Fatimazahra Bensardi
Department of Visceral Surgical Emergency (P35), University of Hassan II Casablanca, CHU Ibn ROCHD, Casablanca, Morocco.
Khalid El. Hattabi
Department of Visceral Surgical Emergency (P35), University of Hassan II Casablanca, CHU Ibn ROCHD, Casablanca, Morocco.
Abdelaziz Fadil
Department of Visceral Surgical Emergency (P35), University of Hassan II Casablanca, CHU Ibn ROCHD, Casablanca, Morocco.
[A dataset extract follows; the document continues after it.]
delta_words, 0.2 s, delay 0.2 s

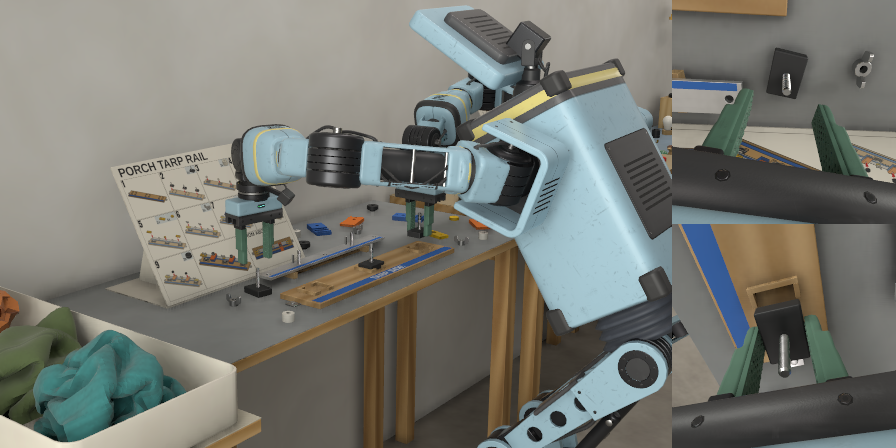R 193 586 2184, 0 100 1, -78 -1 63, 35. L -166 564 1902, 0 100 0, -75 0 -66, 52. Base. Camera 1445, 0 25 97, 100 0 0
*Author to whom correspondence should be addressed.
Abstract
The accessory lobe of the liver is a rare morphological variation. It is frequently found in the lower segments. Riedel's lobe is the best known of the accessory lobes of the liver and corresponds to an enlargement of segments V and VI with an incidence of 3.3% to 14.5%. It is often diagnosed incidentally and sometimes revealed by a complication, the association of a strangulated post-traumatic diaphragmatic hernia containing the Riedel's lobe is an unusual situation. The present study report the first case of this association in a patient, admitted in emergency after a violent closed thoraco-abdominal trauma following a public road accident four days earlier. The physical examination was poor and the symptoms were non-specific. The diagnosis was made by preoperative imaging, the chest X-ray found the digestive gas into the thoracic cavity, the thorax and abdominal CT scan showed a solution of continuity of the right anteromedial part of the diaphragm through which protrudes in the intrathoracic the segment of the liver with parenchyma perfusion disorders and a dilated colonic segment in the right hemi thoracic cavity without signs of pneumatosis. There was a repression of the mediastinum organs to the left thoracic cavity. The surgical treatment consisted in a reduction of the hernia content, which was viable with the diaphragmatic defect closure with non absorbable interrupted suture. The post operative was uneventfull. The aim of this study is to show the possibility of this association which must be kept in mind in case of violent closed thoraco-abdominal trauma or basithoracic injury.
Keywords: Accessory lobe of the liver, diaphragmatic hernia, Strangulated Riedel's lobe.